-

Web-Powered Virtual Site Exploration Based on Augmented 360 Degree Video via Gesture-Based Interaction

0 Author Keywords Virtual exploration; HTML5; 360° video; Non-Linear Video; gestural interaction; MPEG-DASH; Augmented Video Viewing 1 Hasselt University - tUL - iMinds, Expertise Centre for Digital Media Wetenschapspark 2 , 3590 Diepenbeek , Belgium

2015

Physically attending an event or visiting a venue might not always be practically feasible (e.g., due to travel overhead). This article presents a system that enables users to remotely navigate in and interact with a real-world site using 360° video as primary content format. To showcase the system, a demonstrator has been built that affords virtual exploration of a Belgian museum. The system blends contributions from multiple research disciplines into a holistic solution.

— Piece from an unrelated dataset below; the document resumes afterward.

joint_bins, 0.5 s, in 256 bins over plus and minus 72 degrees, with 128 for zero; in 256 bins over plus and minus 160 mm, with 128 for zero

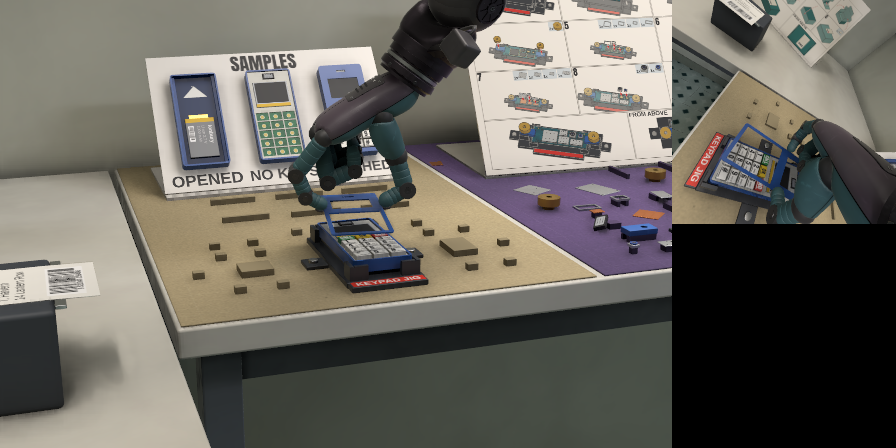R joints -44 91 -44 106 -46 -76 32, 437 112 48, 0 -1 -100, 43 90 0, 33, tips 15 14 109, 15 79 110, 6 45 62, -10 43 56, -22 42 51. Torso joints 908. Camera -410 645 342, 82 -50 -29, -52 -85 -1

Constituting technological building blocks include 360° video, the Augmented Video Viewing (AVV) methodology that allows for Web-driven annotation of video content, a walkup-and-use mid-air gesture tracking system to enable natural user interaction with the system, Non-Linear Video (NLV) constructs to unlock semi-free visitation of the physical site, and the MPEGDASH (Dynamic Adaptive Streaming over HTTP) standard for adaptive media delivery purposes. The system's feature list will be enumerated and a high-level discussion of its technological foundations will be provided. The resulting solution is completely HTML5-compliant and therefore portable to a gamut of devices.

INTRODUCTION AND MOTIVATION There is an increasing tendency to disclose real-world events and spaces in the virtual realm, to enable hindered people to participate from a remote location. Systems that allow for cyber presence at physically distant sites hold value for heterogeneous application domains, including tourism, entertainment and education.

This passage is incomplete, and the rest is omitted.